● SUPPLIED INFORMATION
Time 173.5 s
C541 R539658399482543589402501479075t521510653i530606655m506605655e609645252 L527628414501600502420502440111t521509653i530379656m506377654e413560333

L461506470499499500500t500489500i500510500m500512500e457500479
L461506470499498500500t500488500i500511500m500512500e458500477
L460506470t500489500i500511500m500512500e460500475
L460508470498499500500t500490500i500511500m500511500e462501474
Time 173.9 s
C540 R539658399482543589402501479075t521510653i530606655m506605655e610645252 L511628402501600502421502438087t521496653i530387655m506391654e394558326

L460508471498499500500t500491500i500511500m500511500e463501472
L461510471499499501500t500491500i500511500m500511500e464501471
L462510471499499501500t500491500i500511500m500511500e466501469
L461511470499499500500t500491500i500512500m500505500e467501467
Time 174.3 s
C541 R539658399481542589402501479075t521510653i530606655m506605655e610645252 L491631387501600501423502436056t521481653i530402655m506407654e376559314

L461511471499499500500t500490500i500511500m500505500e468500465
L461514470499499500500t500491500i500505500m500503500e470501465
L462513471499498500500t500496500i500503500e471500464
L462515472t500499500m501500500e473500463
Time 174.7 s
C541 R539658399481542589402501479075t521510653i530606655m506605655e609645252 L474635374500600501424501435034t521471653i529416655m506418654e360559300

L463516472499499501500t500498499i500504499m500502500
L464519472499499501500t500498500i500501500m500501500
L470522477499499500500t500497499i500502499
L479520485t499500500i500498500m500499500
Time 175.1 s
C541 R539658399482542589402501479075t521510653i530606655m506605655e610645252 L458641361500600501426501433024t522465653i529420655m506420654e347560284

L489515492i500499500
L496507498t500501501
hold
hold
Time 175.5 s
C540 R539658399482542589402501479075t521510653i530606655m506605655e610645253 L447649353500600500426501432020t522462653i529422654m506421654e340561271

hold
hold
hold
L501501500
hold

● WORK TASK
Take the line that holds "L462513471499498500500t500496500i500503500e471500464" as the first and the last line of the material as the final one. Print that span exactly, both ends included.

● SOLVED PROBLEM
L462513471499498500500t500496500i500503500e471500464
L462515472t500499500m501500500e473500463
Time 174.7 s
C541 R539658399481542589402501479075t521510653i530606655m506605655e609645252 L474635374500600501424501435034t521471653i529416655m506418654e360559300

L463516472499499501500t500498499i500504499m500502500
L464519472499499501500t500498500i500501500m500501500
L470522477499499500500t500497499i500502499
L479520485t499500500i500498500m500499500
Time 175.1 s
C541 R539658399482542589402501479075t521510653i530606655m506605655e610645252 L458641361500600501426501433024t522465653i529420655m506420654e347560284

L489515492i500499500
L496507498t500501501
hold
hold
Time 175.5 s
C540 R539658399482542589402501479075t521510653i530606655m506605655e610645253 L447649353500600500426501432020t522462653i529422654m506421654e340561271

hold
hold
hold
L501501500
hold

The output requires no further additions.